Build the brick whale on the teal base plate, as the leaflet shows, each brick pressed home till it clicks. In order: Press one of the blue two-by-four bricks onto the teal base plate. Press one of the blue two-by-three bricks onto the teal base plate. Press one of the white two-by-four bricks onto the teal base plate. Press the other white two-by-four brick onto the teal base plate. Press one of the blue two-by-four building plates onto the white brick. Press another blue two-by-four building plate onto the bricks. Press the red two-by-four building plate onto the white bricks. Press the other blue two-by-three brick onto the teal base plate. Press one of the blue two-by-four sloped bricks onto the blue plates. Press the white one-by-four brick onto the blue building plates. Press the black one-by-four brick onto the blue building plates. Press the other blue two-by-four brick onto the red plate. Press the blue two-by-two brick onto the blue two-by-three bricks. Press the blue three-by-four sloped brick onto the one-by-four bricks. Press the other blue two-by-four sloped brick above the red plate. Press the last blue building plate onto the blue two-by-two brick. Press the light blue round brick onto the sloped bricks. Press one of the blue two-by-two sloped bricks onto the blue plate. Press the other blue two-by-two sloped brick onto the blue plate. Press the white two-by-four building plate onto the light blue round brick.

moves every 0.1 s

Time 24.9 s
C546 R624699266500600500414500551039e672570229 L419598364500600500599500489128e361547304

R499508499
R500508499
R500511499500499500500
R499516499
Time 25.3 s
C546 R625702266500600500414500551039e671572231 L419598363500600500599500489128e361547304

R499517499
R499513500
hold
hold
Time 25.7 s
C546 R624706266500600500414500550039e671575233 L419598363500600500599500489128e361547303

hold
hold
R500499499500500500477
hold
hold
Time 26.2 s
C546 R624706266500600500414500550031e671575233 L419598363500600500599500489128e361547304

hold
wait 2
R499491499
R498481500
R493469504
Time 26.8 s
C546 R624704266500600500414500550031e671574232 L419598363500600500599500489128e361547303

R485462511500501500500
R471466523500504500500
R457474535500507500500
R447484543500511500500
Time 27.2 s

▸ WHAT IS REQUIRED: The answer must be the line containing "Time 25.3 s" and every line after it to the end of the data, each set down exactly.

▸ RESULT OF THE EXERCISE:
Time 25.3 s
C546 R625702266500600500414500551039e671572231 L419598363500600500599500489128e361547304

R499517499
R499513500
hold
hold
Time 25.7 s
C546 R624706266500600500414500550039e671575233 L419598363500600500599500489128e361547303

hold
hold
R500499499500500500477
hold
hold
Time 26.2 s
C546 R624706266500600500414500550031e671575233 L419598363500600500599500489128e361547304

hold
wait 2
R499491499
R498481500
R493469504
Time 26.8 s
C546 R624704266500600500414500550031e671574232 L419598363500600500599500489128e361547303

R485462511500501500500
R471466523500504500500
R457474535500507500500
R447484543500511500500
Time 27.2 s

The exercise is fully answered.